I have to be strong today, or weak. I haven’t quite figured it out yet. It’s quiet in the house now. I have yet another cup of tea to drink. How has my life gotten so out of control that my only pleasure left is cold beer?
I sit in my room, alone,
Wondering why I am here.
I used to have friends, or people
I thought of as friends. Now,
My Dad is my only friend.
If you asked me 30 years ago
What I thought life would be like
When I got old and gray,
I would have never guessed
I would be here, writing poems to myself.
No job, no money, no family,
No kids, no future.
Now the cold winter looms.
Why do I waste my time
Crafting words without meaning?
It’s no wonder I drink, what else
Is there to accomplish?
I need to read more poetry,
Connect with others,
And build a future for myself.
It’s almost ten already this morning. Dad finally got out of bed and he’s watching TV now. The morning is over for me. I have already started on lunch with the leftover turkey.
The sun is hidden behind the clouds. My morning sickness has passed. I had some asparagus in a smoothie. I may get another hot pepper in a while. Who pays attention to my life anyway?
The poem I wrote this morning got some likes, so that’s good. The poem I wrote a couple days ago is probably forgotten now. Why do I even write poetry? I don’t even know.

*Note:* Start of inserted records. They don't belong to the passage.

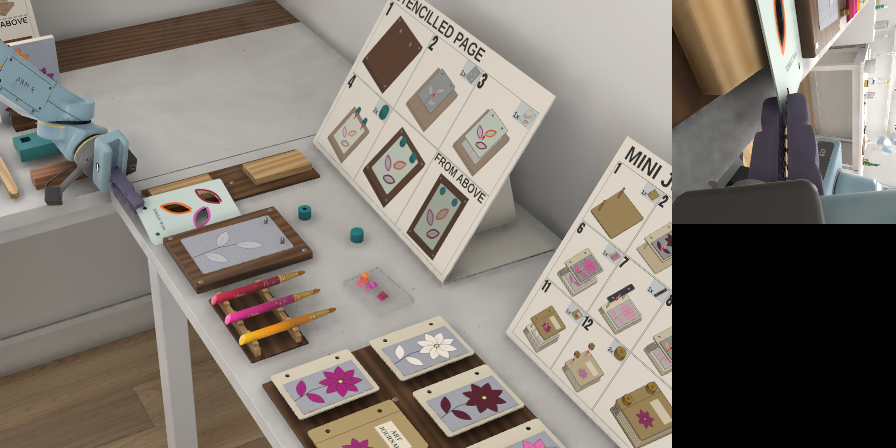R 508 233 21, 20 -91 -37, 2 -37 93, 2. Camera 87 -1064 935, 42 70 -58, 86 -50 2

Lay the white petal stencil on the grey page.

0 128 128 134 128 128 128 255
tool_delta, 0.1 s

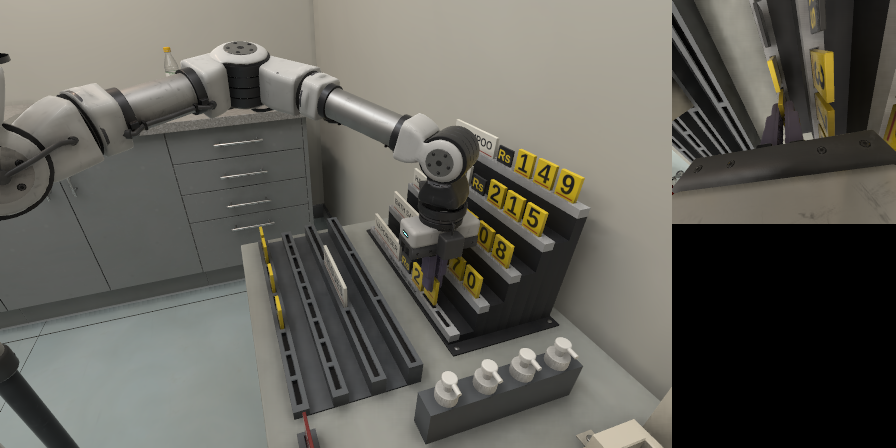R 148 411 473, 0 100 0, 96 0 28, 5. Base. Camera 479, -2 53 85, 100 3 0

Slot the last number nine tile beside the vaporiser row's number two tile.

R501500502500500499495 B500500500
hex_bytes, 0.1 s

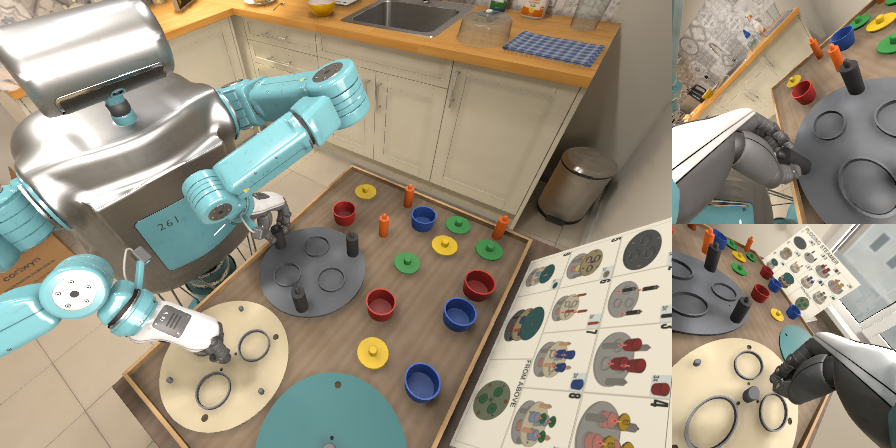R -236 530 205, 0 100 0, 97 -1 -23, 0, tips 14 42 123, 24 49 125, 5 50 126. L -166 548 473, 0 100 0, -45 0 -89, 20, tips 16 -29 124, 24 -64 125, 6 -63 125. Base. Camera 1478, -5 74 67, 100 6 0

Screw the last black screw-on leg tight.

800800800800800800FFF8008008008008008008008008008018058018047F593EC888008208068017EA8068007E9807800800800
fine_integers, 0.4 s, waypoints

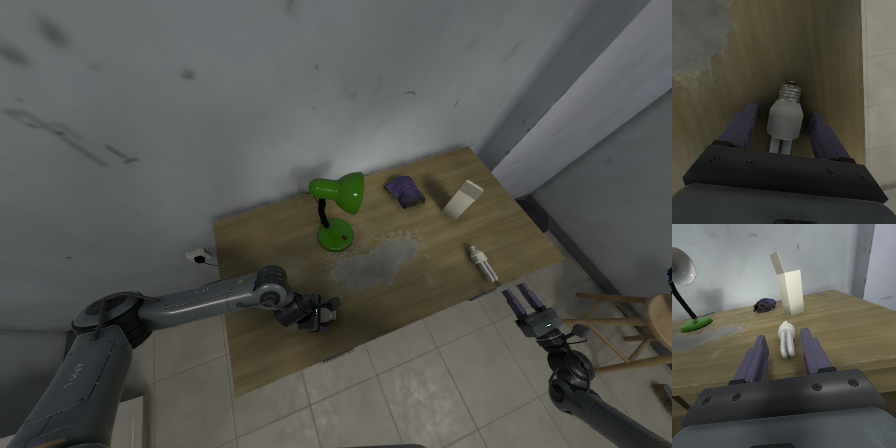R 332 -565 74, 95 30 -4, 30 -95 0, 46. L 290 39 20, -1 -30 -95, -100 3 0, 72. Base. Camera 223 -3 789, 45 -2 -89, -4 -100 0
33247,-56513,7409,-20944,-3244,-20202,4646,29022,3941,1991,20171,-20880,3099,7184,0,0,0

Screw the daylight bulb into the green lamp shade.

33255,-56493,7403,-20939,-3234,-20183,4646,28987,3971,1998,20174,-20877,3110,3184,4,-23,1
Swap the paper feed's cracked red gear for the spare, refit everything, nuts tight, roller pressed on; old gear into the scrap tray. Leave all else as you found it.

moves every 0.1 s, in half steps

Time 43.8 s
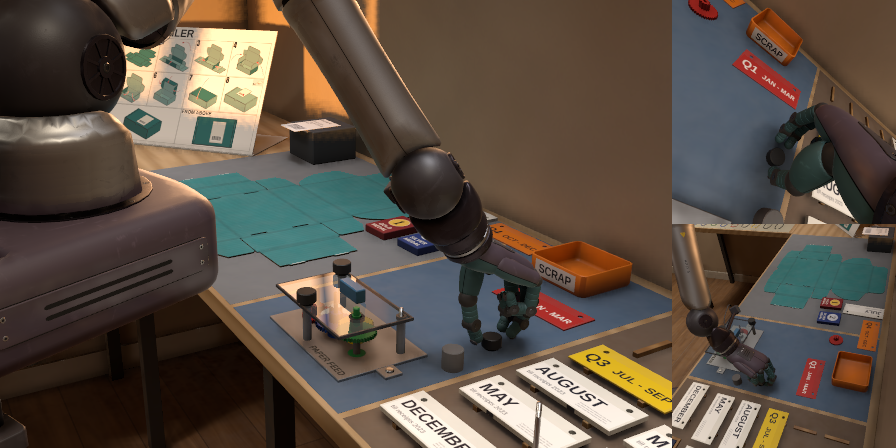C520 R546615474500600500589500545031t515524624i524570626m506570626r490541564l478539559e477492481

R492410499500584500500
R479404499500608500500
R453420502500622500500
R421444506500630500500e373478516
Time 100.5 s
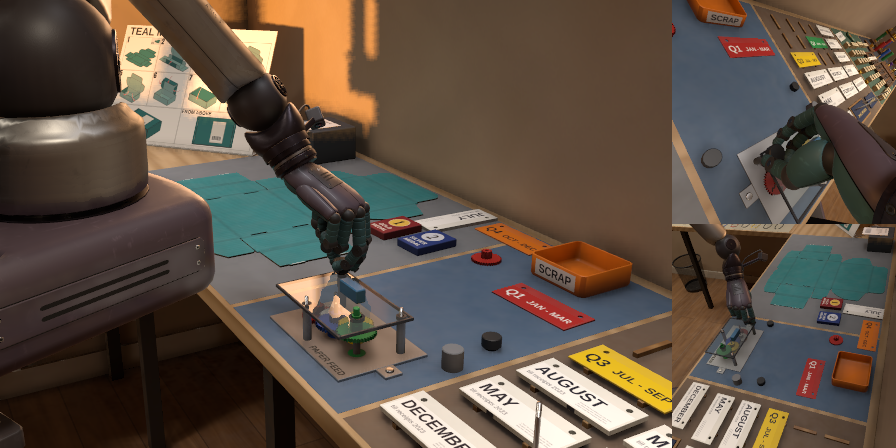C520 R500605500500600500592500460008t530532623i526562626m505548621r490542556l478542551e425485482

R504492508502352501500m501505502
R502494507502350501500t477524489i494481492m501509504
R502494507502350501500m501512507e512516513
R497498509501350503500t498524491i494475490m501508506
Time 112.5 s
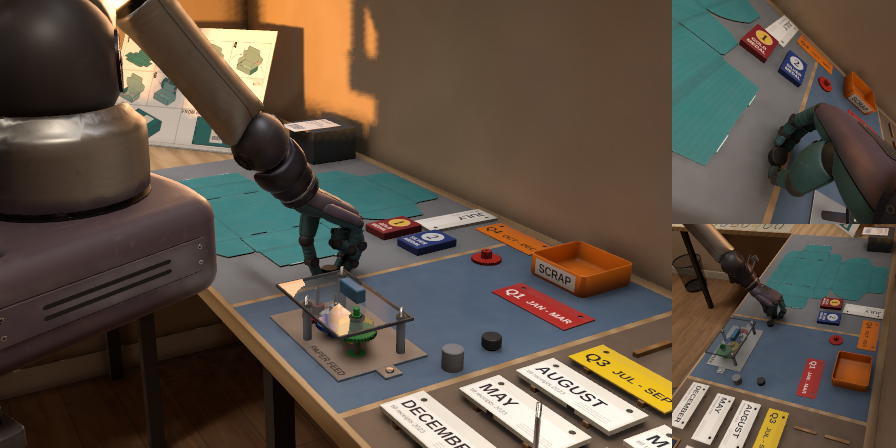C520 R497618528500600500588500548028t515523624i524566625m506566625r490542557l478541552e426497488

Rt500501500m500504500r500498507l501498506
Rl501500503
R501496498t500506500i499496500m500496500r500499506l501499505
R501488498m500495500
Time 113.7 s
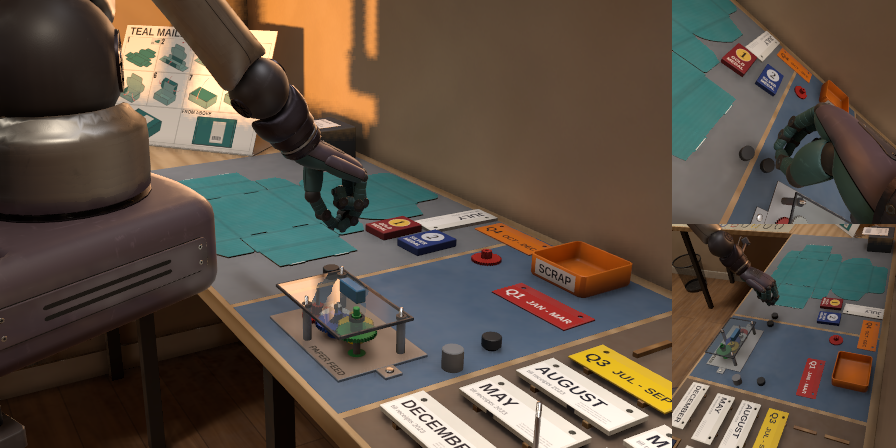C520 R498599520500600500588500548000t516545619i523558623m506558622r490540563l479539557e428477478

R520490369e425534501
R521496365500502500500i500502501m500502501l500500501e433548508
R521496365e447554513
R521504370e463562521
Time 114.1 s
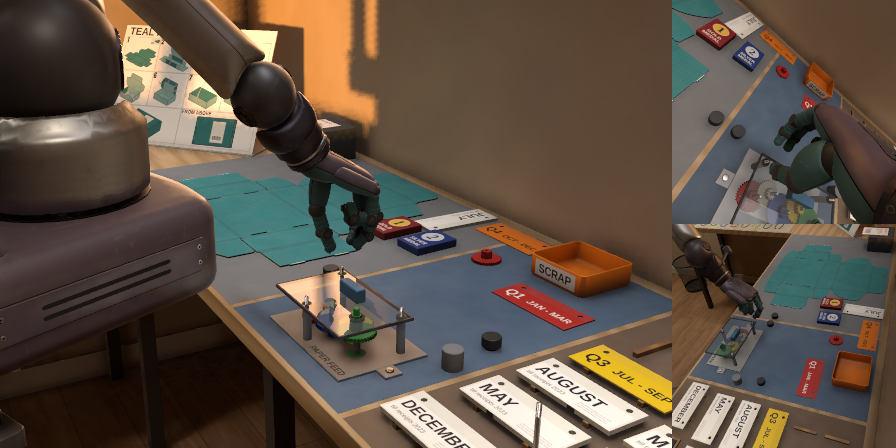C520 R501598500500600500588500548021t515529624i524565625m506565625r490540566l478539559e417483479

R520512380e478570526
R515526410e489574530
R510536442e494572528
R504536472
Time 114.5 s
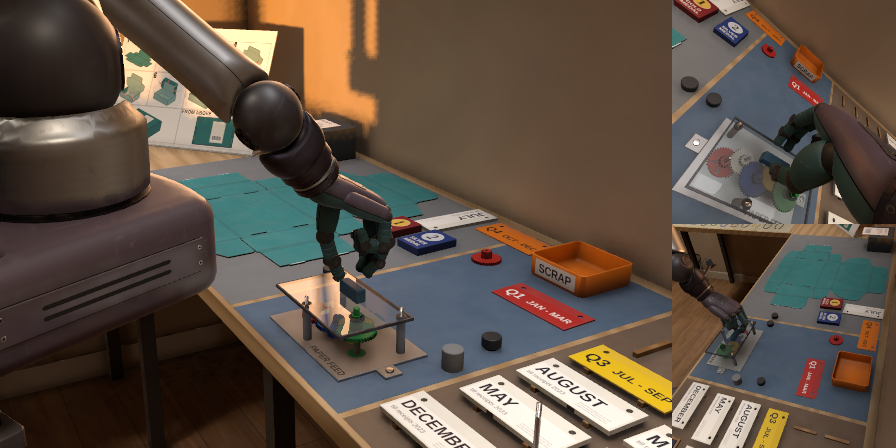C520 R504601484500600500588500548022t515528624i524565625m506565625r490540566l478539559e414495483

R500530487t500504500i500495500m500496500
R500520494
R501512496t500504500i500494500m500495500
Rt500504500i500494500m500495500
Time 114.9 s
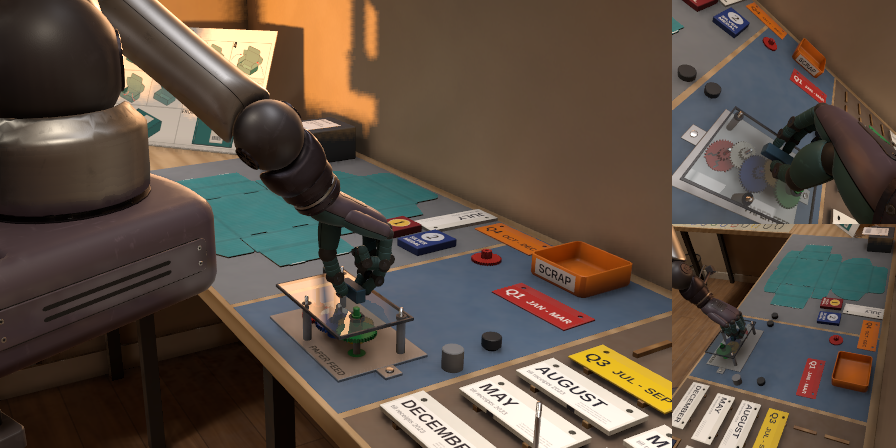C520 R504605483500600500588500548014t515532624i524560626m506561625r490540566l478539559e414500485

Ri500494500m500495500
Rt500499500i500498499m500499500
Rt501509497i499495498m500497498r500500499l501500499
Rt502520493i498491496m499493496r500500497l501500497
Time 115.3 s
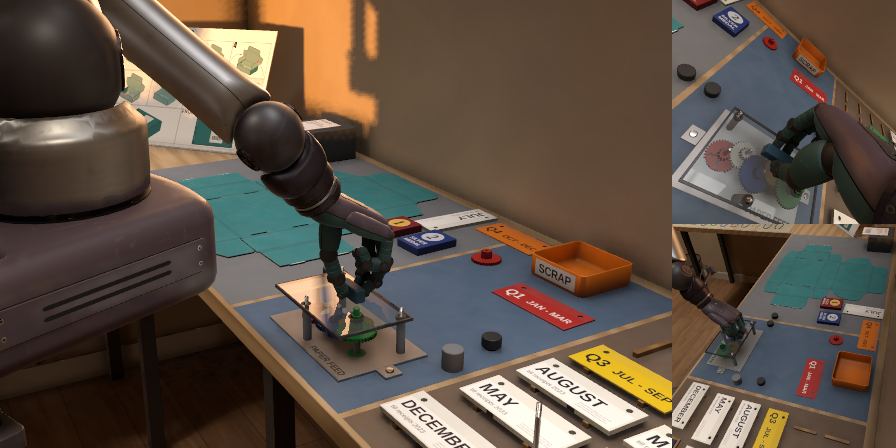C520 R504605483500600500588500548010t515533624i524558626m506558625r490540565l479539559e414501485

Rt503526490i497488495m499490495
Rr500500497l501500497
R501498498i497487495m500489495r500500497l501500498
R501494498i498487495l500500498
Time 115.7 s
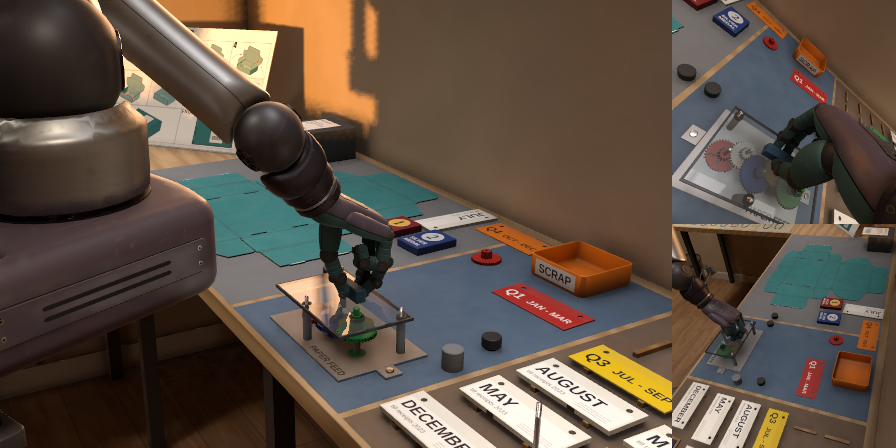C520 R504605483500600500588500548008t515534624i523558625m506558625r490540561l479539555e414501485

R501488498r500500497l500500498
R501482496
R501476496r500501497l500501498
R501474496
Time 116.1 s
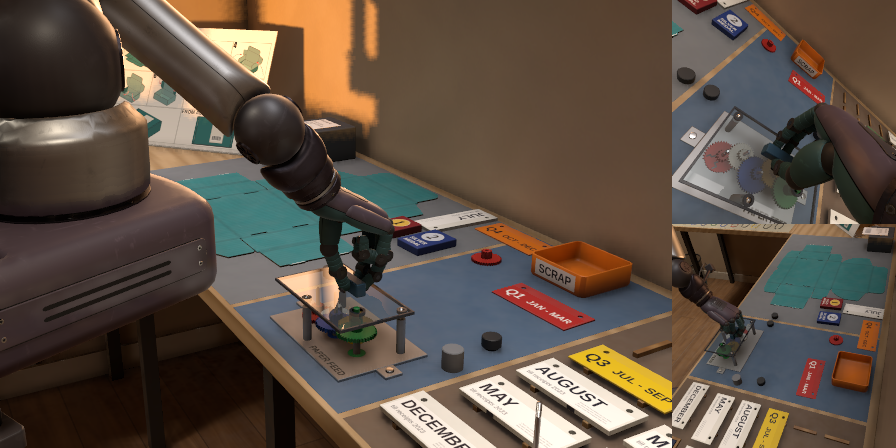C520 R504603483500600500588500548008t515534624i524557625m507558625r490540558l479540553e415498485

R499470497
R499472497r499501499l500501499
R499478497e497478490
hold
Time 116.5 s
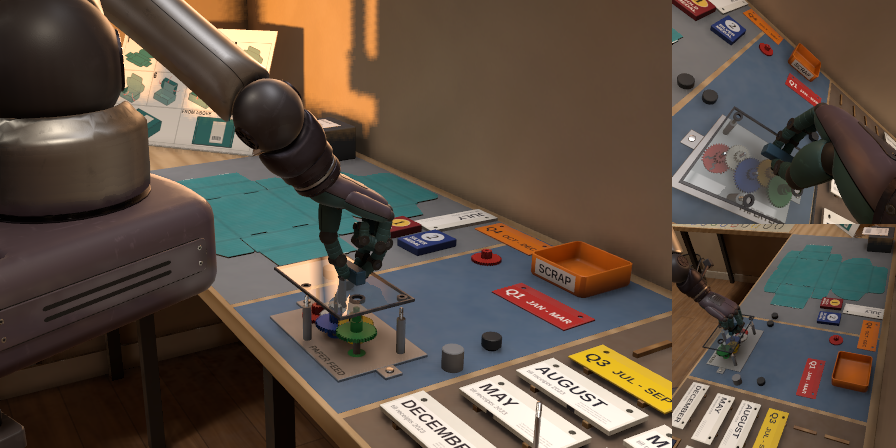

I am upset with myself for being a drunk. I don’t even know why I started drinking so many years ago. Today I have to find something better than drink to fill my time. Writing is good, but I don’t feel like I even know how to write any more.
I will have a quiet day at home today and do some chores. Dinner will be easy. I am not upset that my one friend didn’t even wish me a happy Thanksgiving. I am alone most of the time now and don’t even have a person I can talk to about my problems.
It is morning, cold and gray.
The trees have all lost their leaves
While snow and rain are on the way.
In their burrows the gophers sleep.
I have had my simple breakfast
Of hot peppers and cabbage.
Tea awaits me on the counter.
The eastern sky grows pale.
Would I were a bear
And slept through the cold months
In a cave under the snow.
But I am man and must suffer the chill.
I am brewing my third cup of tea this morning. I have some music going on YouTube now, witch music. Where are you even going to get music like Omnia except somewhere on the net?
I have to get my act together and do something about my lot in life. I have ten dollars now, and that is going to have to last me a while. No more buying alcohol for me.
I should write some poems today. The last poem I wrote got a lot of views and likes, then somehow dropped out of the scene and got nothing after a day. I guess I don’t write things that get a lot of page views. I guess I am a loser.
It’s so dark in the morning now. It’s getting colder outside. Soon the snows will come. I need a shave.